Note: Do not read on if you have not seen Season 6, Episode 3 of The CW's "Gossip Girl," titled "Dirty Rotten Scandals."
Well, to quote "Parks and Recreation's" Perd Hapley ... that was a thing that just happened. This week's "Gossip Girl" wasn't quite as infuriatingly regressive as episode 602, but it's becoming increasingly difficult to feel much empathy for any of the characters when they're all such manipulative, selfish wastes of oxygen. (I know, I know, welcome to the entire premise of the show.)
But while their irresponsible behavior was somewhat forgivable when these entitled Upper East Siders were in high school, shouldn't they have learned something after five years of making the same mistakes over and over again? Dan has truly become the privileged social climber he always aspired to be, and in the process, has become worse than any of the former friends who he feels have spent the last five seasons slighting him.
Lonely Boy was once our innocent everyman, a window into an unfathomable world of excess that most of us could only shake our heads at from a safe distance, but now it seems as though the writers just want to see how unlikeable and irredeemable they can make him in the final ten episodes. (It doesn't really bother me, since I never much cared about Dan and his pretensions, but I'm assuming the character had some fans, given the vocal "Dair" contingent last season, and I can't imagine they're thrilled with the turn he's taken.) Yes, Dan's friends are terrible people, but they were born terrible people, with terrible role models and every opportunity afforded to them; Dan actually grew up with a supportive, relatively normal family and a comfortable but not excessively affluent lifestyle, and yet he tossed all those life lessons away to become just another spoiled little rich kid with more vanity than sense. That character evolution is far more disappointing than anything Serena, Blair, Nate or even Chuck has ever done, because they're used to getting away with being terrible, whereas Dan aspired towards it, even after he was given every opportunity to course-correct.

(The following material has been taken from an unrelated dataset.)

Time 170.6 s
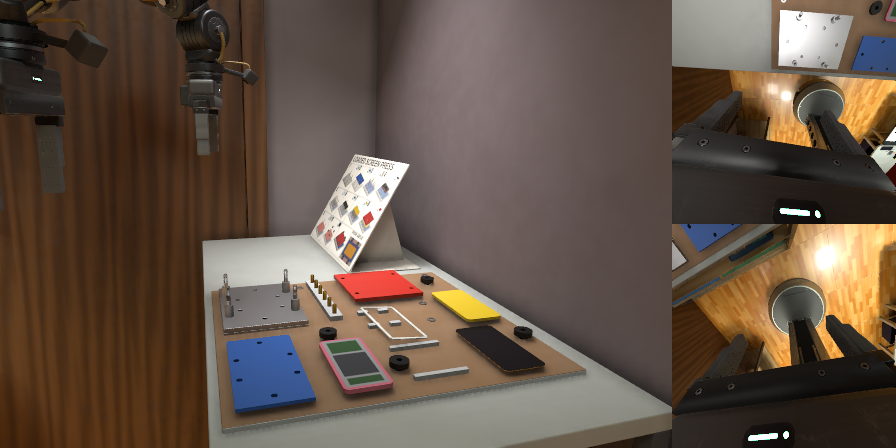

Serena's romance with Steven is just plain dull, but it's nice to see her at least attempting to make a fresh start while trying to avoid (but mostly failing) getting sucked back into the petty grudges of her youth -- it's just a pity that Sage is such a terrible actress and an obnoxious character, since unless the teen gets hit by a bus in the next few episodes, I'm guessing it means Serena and Steven aren't destined to be together for the long haul. (Knowing this show, the writers will inexplicably stick Dan and Serena back together for the series finale, despite them having a shared half-brother and Dan having no redeeming qualities at this point.)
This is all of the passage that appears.